Как основной метод сбора первичной информации метод наблюдения наиболее эффективен в исследованиях конкретного единичного случая. (Мы помним, что последнее является признаком эмпирического прогноза).
Однако, Б. С. Гершунский прав в том, что «с помощью метода наблюдения можно зафиксировать лишь внешние проявления того или иного процесса, определенные свойства и связи наблюдаемого объекта, но нельзя вскрыть их природу и сущность, тенденции развития» [40]. Мы можем согласиться с тем, что простая совокупность бесчисленного множества разнообразных по своему характеру фактов, полученных при наблюдении, действительно не обладает еще прогностическим потенциалом.
Для того чтобы огромный массив фактов стал своеобразным «золотым фондом», «сокровищницей» для формирования основ предвидения, их необходимо осмыслить и обобщить. Примеры таких гениальных обобщений во множестве существуют в типах литературных персонажей, демонстрируя, с одной стороны результаты систематизированных наблюдений, с другой – становясь основанием для прогнозирования. «Шиллер был совершенный немец, в полном смысле всего этого слова. Еще с двадцатилетнего возраста, с того счастливого времени, в которое русский живет на фу-фу, уже Шиллер размерил всю свою жизнь и никогда, ни в чем не делал исключения. Он положил вставать в семь часов, обедать в два, быть точным во всем и быть пьяным каждое воскресенье. Он положил себе в течение десяти лет составить капитал из пятидесяти тысяч, и уж это было так верно и неотразимо, как судьба, потому что скорее чиновник позабудет заглянуть в швейцарскую своего начальника, нежели немец решится переменить свое слово. Ни в коем случае не увеличивал он своих издержек, и если цена на картофель слишком поднималась против обыкновенного, он не прибавлял ни одной копейки, но уменьшал только количество, и хотя оставался иногда несколько голодным, но однако же привыкал к этому. Аккуратность его простиралась до того, что он положил целовать жену свою в сутки не более двух раз» [44,38–39].

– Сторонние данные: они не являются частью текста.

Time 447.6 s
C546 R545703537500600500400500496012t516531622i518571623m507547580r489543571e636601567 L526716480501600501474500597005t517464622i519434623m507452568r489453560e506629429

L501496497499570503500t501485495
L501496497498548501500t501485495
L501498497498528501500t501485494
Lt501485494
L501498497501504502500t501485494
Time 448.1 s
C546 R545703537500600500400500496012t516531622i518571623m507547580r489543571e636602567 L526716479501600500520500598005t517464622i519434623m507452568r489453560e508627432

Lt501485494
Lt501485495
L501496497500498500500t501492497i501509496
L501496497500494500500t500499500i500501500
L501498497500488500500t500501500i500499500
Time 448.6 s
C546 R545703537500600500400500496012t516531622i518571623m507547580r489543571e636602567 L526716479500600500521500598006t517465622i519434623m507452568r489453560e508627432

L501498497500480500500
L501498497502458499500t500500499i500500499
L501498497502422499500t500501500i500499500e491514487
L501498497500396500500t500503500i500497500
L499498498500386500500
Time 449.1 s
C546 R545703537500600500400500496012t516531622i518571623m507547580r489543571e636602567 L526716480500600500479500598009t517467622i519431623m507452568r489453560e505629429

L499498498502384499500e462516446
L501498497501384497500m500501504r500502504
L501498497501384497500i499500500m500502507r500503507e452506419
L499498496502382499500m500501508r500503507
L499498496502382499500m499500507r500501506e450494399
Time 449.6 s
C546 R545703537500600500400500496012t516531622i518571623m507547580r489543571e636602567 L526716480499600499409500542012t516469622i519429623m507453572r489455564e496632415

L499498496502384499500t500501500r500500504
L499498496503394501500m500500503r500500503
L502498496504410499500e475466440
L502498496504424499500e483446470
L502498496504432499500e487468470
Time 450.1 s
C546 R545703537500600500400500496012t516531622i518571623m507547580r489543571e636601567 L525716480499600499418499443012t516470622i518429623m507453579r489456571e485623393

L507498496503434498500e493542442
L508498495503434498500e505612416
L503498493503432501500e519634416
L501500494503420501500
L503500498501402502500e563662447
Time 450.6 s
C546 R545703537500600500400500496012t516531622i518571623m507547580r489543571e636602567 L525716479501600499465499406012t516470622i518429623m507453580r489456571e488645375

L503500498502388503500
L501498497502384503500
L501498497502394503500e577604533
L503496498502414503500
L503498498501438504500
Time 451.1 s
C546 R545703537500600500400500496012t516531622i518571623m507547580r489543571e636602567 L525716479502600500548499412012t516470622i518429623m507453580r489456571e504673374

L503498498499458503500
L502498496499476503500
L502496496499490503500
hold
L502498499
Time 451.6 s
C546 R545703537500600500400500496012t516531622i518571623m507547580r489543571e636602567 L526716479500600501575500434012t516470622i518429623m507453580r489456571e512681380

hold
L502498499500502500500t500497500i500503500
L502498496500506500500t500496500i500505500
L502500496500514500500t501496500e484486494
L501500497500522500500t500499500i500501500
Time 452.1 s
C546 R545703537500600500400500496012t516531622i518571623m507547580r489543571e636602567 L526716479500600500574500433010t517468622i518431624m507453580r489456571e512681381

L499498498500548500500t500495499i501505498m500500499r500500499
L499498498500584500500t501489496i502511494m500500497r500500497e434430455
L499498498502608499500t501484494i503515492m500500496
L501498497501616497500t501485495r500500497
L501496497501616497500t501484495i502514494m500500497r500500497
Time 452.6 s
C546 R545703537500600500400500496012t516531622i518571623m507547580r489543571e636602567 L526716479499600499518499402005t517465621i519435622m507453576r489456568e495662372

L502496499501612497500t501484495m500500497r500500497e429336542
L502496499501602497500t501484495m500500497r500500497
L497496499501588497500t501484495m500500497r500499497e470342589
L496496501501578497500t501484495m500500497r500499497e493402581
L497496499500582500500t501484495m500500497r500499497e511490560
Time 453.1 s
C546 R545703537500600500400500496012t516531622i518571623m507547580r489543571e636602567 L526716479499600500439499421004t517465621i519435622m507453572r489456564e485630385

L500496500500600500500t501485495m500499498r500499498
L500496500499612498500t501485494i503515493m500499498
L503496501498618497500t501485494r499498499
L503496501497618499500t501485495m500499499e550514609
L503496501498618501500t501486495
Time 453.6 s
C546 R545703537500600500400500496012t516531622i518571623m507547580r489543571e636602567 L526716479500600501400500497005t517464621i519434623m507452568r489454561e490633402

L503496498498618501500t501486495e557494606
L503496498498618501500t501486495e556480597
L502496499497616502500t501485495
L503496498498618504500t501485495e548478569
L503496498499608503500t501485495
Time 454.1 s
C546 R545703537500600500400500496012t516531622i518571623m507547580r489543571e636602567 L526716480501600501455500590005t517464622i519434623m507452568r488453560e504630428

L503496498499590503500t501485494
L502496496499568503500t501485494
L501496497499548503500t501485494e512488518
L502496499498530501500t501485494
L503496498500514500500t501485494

Писатели в силу своей наблюдательности дают обобщения-прогнозы, которые становятся научно обоснованным знанием много лет спустя. В «Записках сумасшедшего» Н. В. Гоголь убедительно показал этапы бреда, которые были описаны как научный факт только через полвека. Феномен двойника, исчерпывающе проанализированный Эдгаром По и Ф. М. Достоевским в повести «Двойник», признан в медицине спустя 77 лет после выхода этой повести.
Хотя наблюдение относится к эмпирическим методам, было бы необоснованно недооценивать его теоретический компонент. Специфичность и уникальность наблюдения заключается в том, что это не «пассивная» фиксация фактов, а активная преобразовательная деятельность по их распределению и «инвентаризации» на основе которой и делаются соответствующие обобщения и прогностические выводы.
В результате можно заключить, что одним из условий получения знаний о настоящем и прошлом прогнозируемого объекта является наблюдение конкретных фактов его поведения. Чем полнее и точнее эти наблюдения, тем вернее будет информация, лежащая в основе эмпирического прогноза. «Точность и глубина предсказаний не является величиной постоянной и может быть повышена, уточнена и изменена на основе вновь и своевременно поступающих сведений о развитии тех иди иных событий...», – справедливо писали Б. Ф. Ломов и Е. Н. Сурков [132, 211].